Then the crow tilted its head back, opened its curved, black beak, and swallowed it.
Temari remembered screaming herself hoarse when it happened.
In her dream, the black figure had been a crow. The long, curved, black something emerging from his shape—it had been a black beak.
When she recalled the surreal, distorted image, it was with a faint sense of foreboding.
Crows signified something. Something foreign. Something peculiar.
"Something bad," she'd murmured upon waking that afternoon, unable to recall why she'd said it until now.
She didn't quite believe in omens, but then she'd said that when Gaara had been kidnapped.
Unnerved by the memory, she shook her head and rubbed her eyes, taking a deep breath before glancing out at the oasis again. The water had finally stilled, and there was silence.
The next two hours continued to pass soundlessly with agonizing slowness, and she continued straining her eyes, moving closer towards the oasis with every fifteen-minute switch.
She was just nearing the edge when the first hints of pale, blue light appeared in the sky. Thin streaks of clouds came out of hiding, and she kept her eyes locked fastidiously on the water's edge, waiting for a glimpse of the figure, waiting for a glimpse of the curved something attached to him.
Nautical dawn came again, and the edges of the oasis became discernable.
She checked her watch.
Her breath stopped fogging in the air, and she swept the shawl down to her shoulders, wincing at the feel of cool wind against her clammy cheeks. Another seven minutes passed, and then she saw him.
He was crouching at the edge, just like before. Her eyes widened.
The curved thing was gone.
Unconsciously, she released the breath she'd been holding.

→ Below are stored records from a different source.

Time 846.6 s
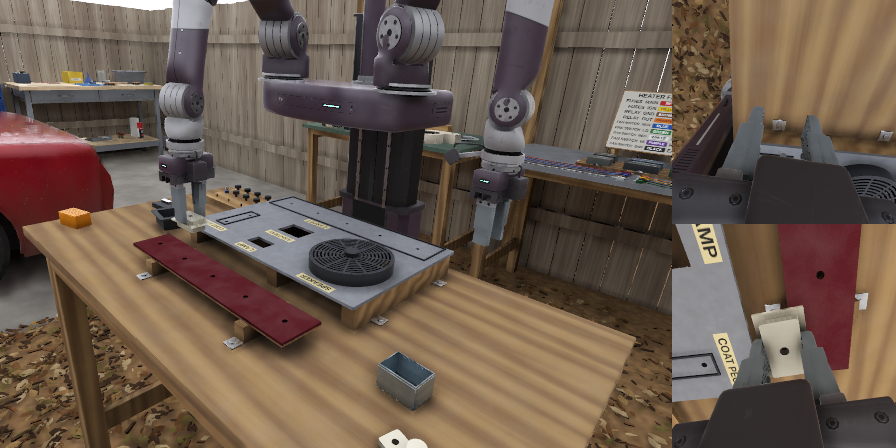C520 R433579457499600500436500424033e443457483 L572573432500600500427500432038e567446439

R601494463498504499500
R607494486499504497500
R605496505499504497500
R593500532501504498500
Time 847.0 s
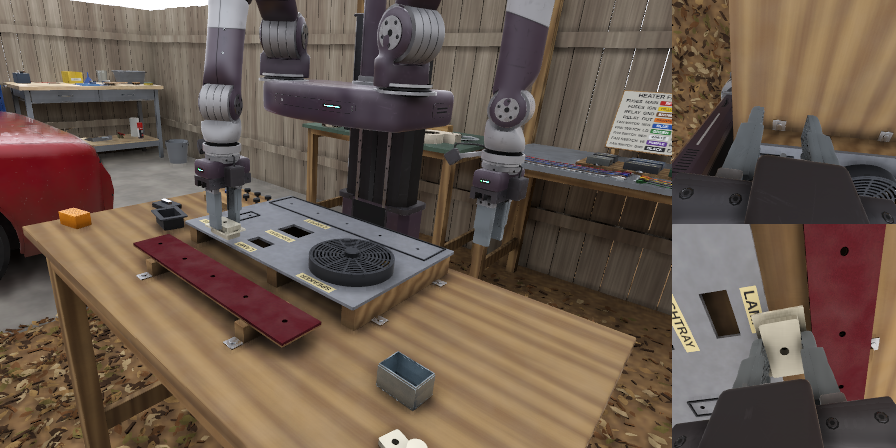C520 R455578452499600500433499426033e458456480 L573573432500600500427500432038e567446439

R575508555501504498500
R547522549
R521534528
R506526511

As she did, the figure moved to stand, and her stomach flipped when he kneeled down and lifted a large object lying next to him. Momentarily held straight, she was able to make it out for what it was.
A scythe, its silhouette pitch black against the blue backdrop of sand, stood almost as tall as the figure, decked with three long, curved blades.
Relief should have been the last thing she felt, but her shoulders slackened nonetheless as he attached it to his back and turned to leave again, just as the first tints of orange started lightening the sky.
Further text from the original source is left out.